Revistes Catalanes amb Accés Obert (RACO)

Valuing love and valuing the self in Iris Murdoch

Tony Milligan

Resum


David Velleman’s influential analytic reworking of Iris Murdoch’s account of love is problematic. It proposes a rapprochement between Murdochian love and Kantian respect. Both are taken to be responses to, and recognitions of, personhood. I shall try to show that Velleman’s emphasis upon recognition (hence vision) is faithful to Murdoch, but his treatment of love as (i) a purely cognitive response; and (ii) a response which is oriented
towards sheer personhood, departs from her position. Murdochian love is both cognitive and connative, it includes desire oriented towards particular others. The paper will go on to address a problem that Velleman’s reading of Murdoch obscures, the problem of recognizing self-worth without appealing to self-love. I will suggest a way in which Murdoch can manage to do so by attending to the importance of seeing ourselves in the light of another’s love.

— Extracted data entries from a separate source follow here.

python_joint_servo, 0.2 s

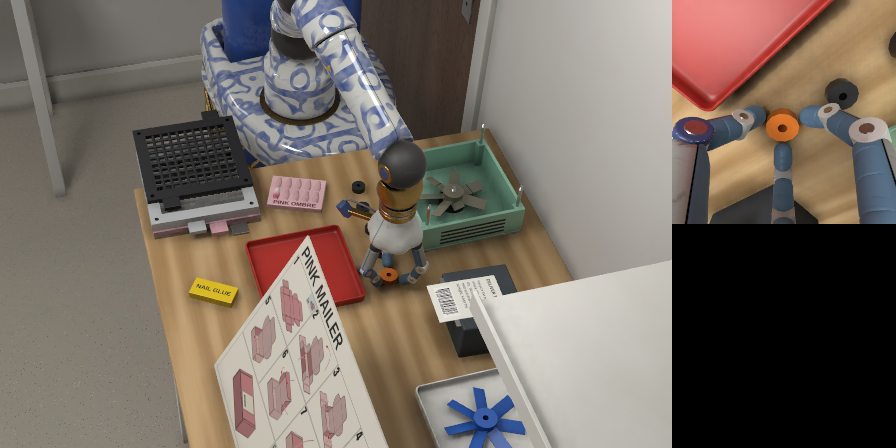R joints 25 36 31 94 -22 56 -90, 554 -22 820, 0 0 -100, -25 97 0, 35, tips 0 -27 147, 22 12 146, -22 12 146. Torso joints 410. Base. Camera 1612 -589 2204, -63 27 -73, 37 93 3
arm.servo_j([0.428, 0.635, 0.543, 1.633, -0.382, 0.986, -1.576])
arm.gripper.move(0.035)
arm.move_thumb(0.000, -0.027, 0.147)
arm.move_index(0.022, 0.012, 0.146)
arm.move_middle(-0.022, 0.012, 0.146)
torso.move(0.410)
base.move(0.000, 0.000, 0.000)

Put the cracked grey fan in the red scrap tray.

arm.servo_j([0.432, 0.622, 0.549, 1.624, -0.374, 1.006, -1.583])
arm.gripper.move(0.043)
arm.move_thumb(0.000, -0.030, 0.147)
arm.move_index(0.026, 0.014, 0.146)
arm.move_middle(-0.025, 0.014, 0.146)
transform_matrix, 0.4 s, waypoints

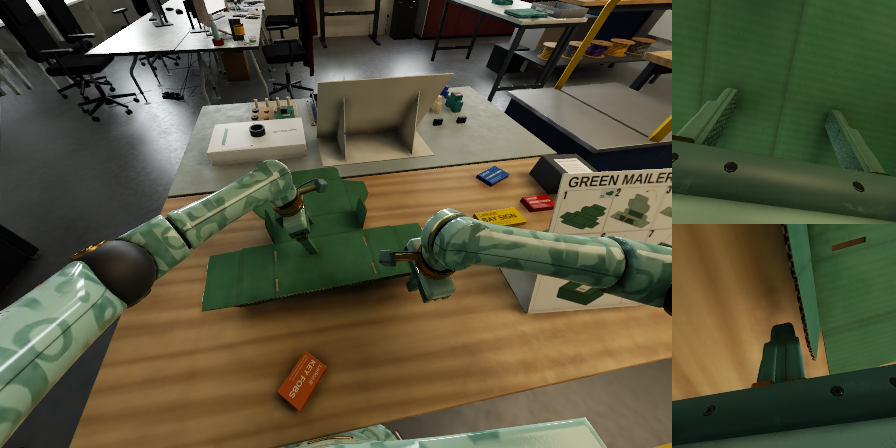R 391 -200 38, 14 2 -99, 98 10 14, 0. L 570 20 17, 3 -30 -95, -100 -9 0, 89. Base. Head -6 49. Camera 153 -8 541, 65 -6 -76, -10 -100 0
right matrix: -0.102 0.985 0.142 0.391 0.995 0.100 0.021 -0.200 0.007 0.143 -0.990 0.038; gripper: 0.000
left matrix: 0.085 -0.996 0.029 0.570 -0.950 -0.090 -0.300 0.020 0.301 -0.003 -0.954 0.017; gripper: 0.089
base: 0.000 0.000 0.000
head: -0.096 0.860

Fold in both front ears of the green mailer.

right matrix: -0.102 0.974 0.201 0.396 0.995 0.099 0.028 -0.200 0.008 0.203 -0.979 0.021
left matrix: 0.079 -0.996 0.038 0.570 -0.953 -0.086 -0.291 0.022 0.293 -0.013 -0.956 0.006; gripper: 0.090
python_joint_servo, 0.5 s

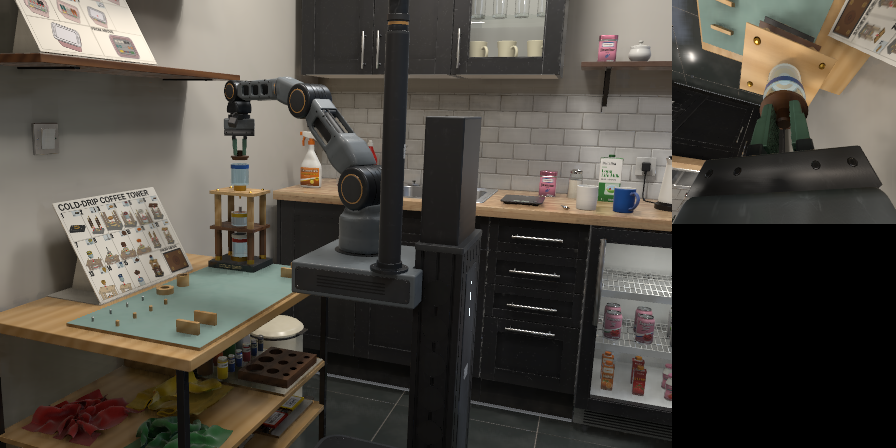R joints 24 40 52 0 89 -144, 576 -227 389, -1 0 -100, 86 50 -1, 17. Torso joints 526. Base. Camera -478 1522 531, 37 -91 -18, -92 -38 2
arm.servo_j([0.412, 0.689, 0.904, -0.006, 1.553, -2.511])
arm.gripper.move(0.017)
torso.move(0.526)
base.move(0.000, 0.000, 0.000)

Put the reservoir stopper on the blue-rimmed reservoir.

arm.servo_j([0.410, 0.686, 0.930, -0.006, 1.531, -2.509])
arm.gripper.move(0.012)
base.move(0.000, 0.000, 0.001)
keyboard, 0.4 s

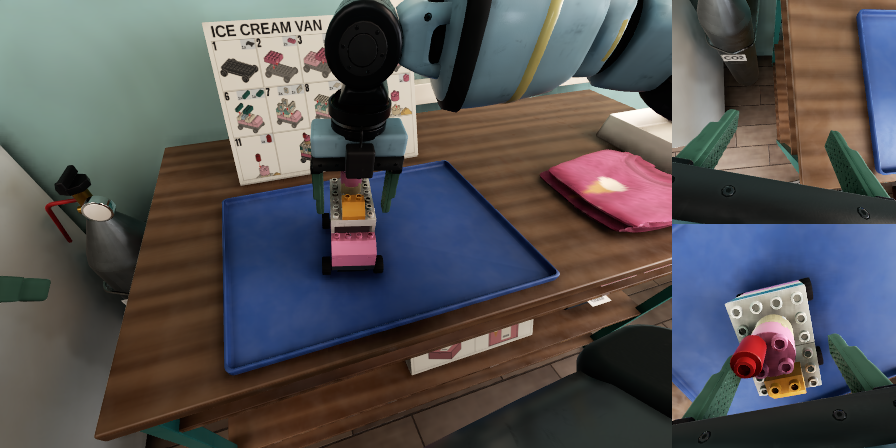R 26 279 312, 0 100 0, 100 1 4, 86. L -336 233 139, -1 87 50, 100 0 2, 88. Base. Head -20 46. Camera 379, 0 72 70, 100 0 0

Iris Murdoch figures repeatedly in contemporary discussions within the philosophy of love, and particularly in work by philosophers who write within the analytic tradition. However, there is a gulf between Murdoch’s own way of writing about love and the way in which love is treated in contemporary analytic debates. An added complication is that an influential analytic account of love set out by David Velleman over a decade ago claims to be broadly in line with Murdoch’s approach. This is an association that may not entirely help her case, given that Velleman’s position, while still a core reference point, is currently out of favour. What follows will nonetheless be broadly sympathetic to Velleman’s strategy of appealing to Murdoch while curtailing the role that love has to play by setting it alongside some other moral response or responses. But I will¡ be less sympathetic towards Velleman’s way of reading Murdoch and his execution of this curtailing strategy. The final section of the paper will address a problem that Velleman’s reading of Murdoch helps to obscure, the problem of recognizing self-worth without appealing to self-love. I will suggest a way in which Murdoch’s commitment to (i) a self/other asymmetry that requires love to be directed outwards, towards others, can be sustained while allowing for (ii) a recognition of the value of the self that does not take the form of self-love or selfrespect.